Word problems 1: Jack bought 6/4 liters of milk but he used only 2/4 liters of the milk. How much milk did he have left? And reducing  the fractions.

Solution:

Initially jack had 6/4 liter of milk

He used 2/4 liter of milk

Now we have to find the remaining amount

The remaining amount

=6/4 -2/4

= 6-2/4

=4/4

By reducing the fraction get 1 is the answer.
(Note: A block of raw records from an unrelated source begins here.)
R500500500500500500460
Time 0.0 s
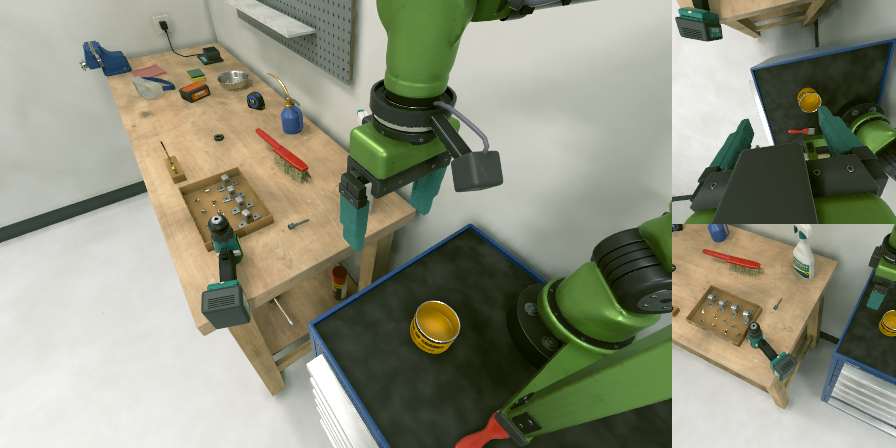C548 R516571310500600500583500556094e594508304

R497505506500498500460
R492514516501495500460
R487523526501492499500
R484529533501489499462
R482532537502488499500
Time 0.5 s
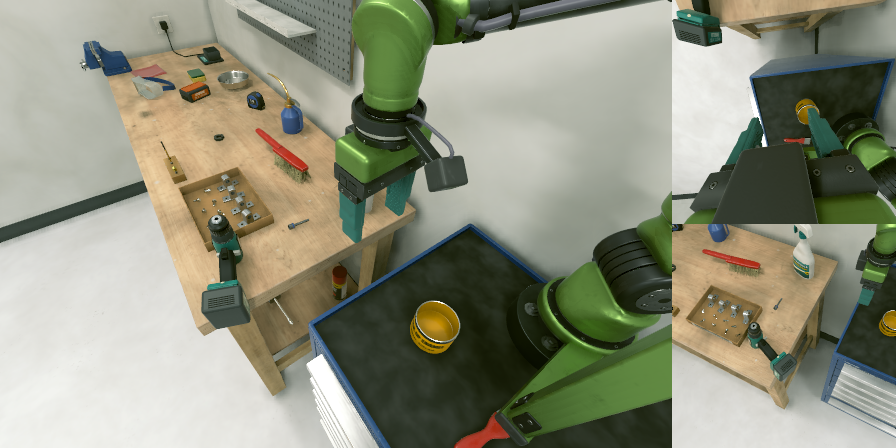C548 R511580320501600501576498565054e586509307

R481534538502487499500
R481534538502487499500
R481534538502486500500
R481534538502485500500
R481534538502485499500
Word problems 2: My pet is 1/4 years old and my dog is 7/4 years old find the total sums of ages And reducing  the fractions

Solution:

Given pet is 1/4 years old

And my dog is 7/4 years old

Now we have to find the total sums of ages

= 1/4 +7/4

=1+7/4

= 8/4

By reducing the above fraction we get 2 is the answer.
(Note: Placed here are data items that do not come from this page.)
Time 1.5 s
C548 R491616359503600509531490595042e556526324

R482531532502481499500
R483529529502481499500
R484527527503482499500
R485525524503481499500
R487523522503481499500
Word problems 3: Rahul needs to drink 1/5 liters of coffee and 14/5 liters of coke every day. How much fluid do rahul have to drink? And reducing  the fractions

Solution:

Given

Rahul needs to drink 1/5 liter of coffee

And 14/5 liters of coke every day

Now we have to find how much fluid do rahul have to drink?

=  1/5 +14/5

=1 +14/5

= 15/5

By reducing the above fraction we get 3 is the answer.
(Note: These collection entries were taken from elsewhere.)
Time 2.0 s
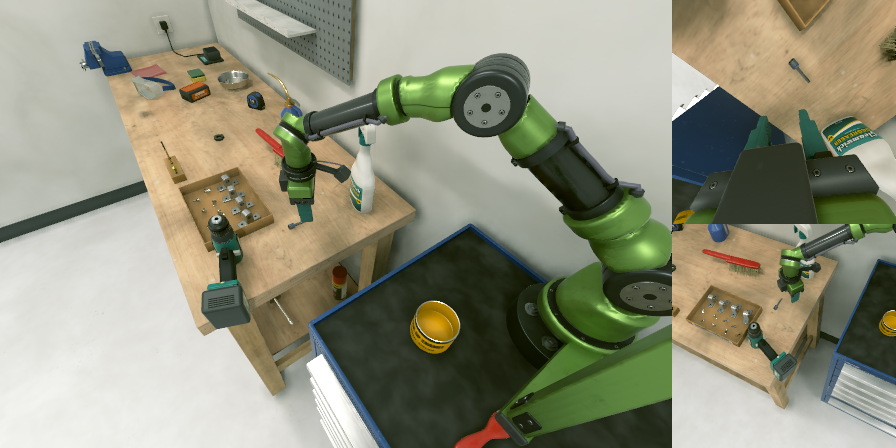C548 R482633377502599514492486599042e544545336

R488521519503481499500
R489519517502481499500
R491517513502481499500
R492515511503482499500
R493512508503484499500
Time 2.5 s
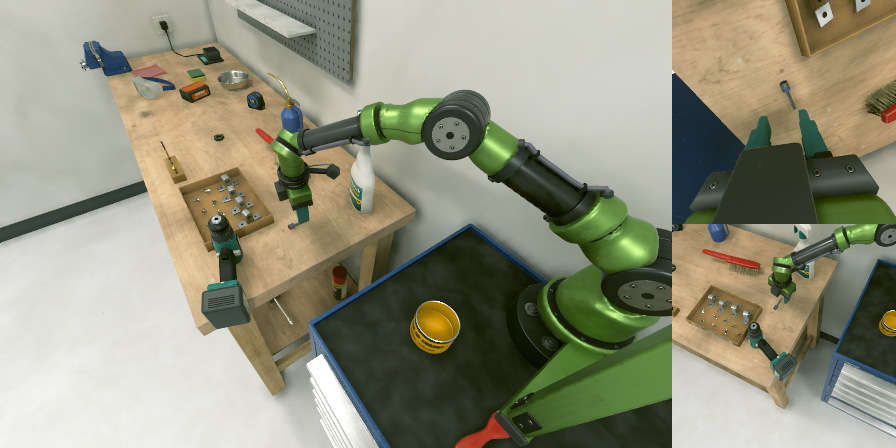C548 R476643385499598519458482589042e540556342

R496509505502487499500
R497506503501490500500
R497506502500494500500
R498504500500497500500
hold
Word problems for fractions reducing Problems:

Word problems 4: On the eating competition my aunty ate 3/6 pizza and my uncle ate 15/6 pizza. How much pizza did they eat jointly? And reducing  the fractions

Solution:

Given:

Eating competition my aunty ate 3/6 pizza

And my uncle ate 15/6 pizza

How much pizza did they eat jointly?

=   3/6 +15/6

=  3+15/6

= 18/6

By reducing the above fraction we get 3 is the answer.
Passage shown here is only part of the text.